Performance Considerations

  • Use batch operations for database inserts/updates (100 items recommended)
  • Use parallel iterators (rayon::par_iter()) for CPU-intensive scans
  • Implement caching for expensive operations (see pages.rs for disk/memory cache examples)
  • Use streaming for large data where applicable

Testing

  • Currently there are no test files - consider adding unit tests for:
    • Parser functions
    • Thumbnail generation
    • Configuration parsing
  • Use #[cfg(test)] modules for integration tests

3. Project Structure

stripstream-librarian/
├── apps/
│   ├── api/           # REST API (axum)
│   │   └── src/
│   │       ├── main.rs
│   │       ├── books.rs
│   │       ├── pages.rs
│   │       └── ...
│   ├── indexer/       # Background indexing service
│   │   └── src/
│   │       └── main.rs
│   └── backoffice/    # Next.js admin UI
├── crates/
│   ├── core/          # Shared config
│   │   └── src/config.rs
│   └── parsers/       # Book parsing (CBZ, CBR, PDF)
├── infra/
│   ├── migrations/    # SQL migrations
│   └── docker-compose.yml
└── libraries/         # Book storage (mounted volume)

Key Files

File Purpose
apps/api/src/books.rs Book CRUD endpoints
apps/api/src/pages.rs Page rendering & caching
apps/indexer/src/main.rs Indexing logic, batch processing
crates/parsers/src/lib.rs Format detection, metadata parsing
crates/core/src/config.rs Configuration from environment
infra/migrations/*.sql Database schema

4. Common Patterns

Configuration from Environment

// In crates/core/src/config.rs
impl IndexerConfig {
    pub fn from_env() -> Result<Self> {
        Ok(Self {
            listen_addr: std::env::var("INDEXER_LISTEN_ADDR")
                .unwrap_or_else(|_| "0.0.0.0:8081".to_string()),
            database_url: std::env::var("DATABASE_URL")
                .context("DATABASE_URL is required")?,
            // ...
        })
    }
}

Path Remapping

fn remap_libraries_path(path: &str) -> String {
    if let Ok(root) = std::env::var("LIBRARIES_ROOT_PATH") {
        if path.starts_with("/libraries/") {
            return path.replacen("/libraries", &root, 1);
        }
    }
    path.to_string()
}

5. Important Notes

  • Workspace: This is a Cargo workspace.
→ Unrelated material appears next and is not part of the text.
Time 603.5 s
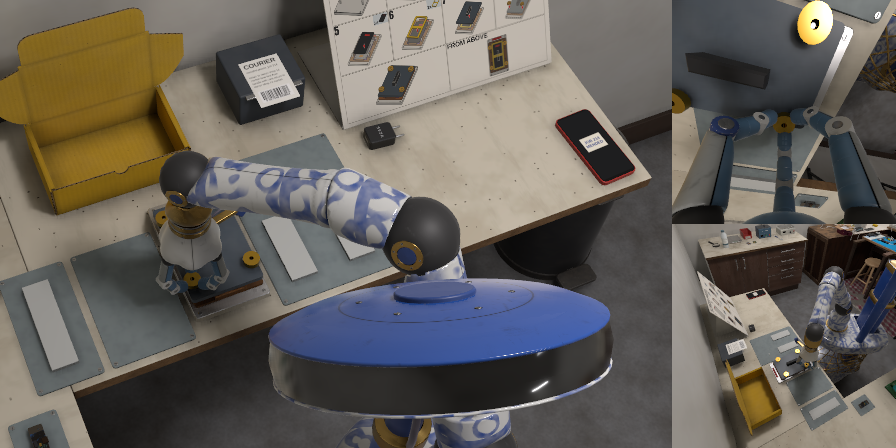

Always specify the package when building specific apps.
  • Dependencies: External crates are defined in workspace Cargo.toml, not individual Cargo.toml.
  • Database: PostgreSQL is required. Run migrations before starting services.
  • External Tools: The indexer relies on unar (for CBR) and pdftoppm (for PDF) being installed on the system.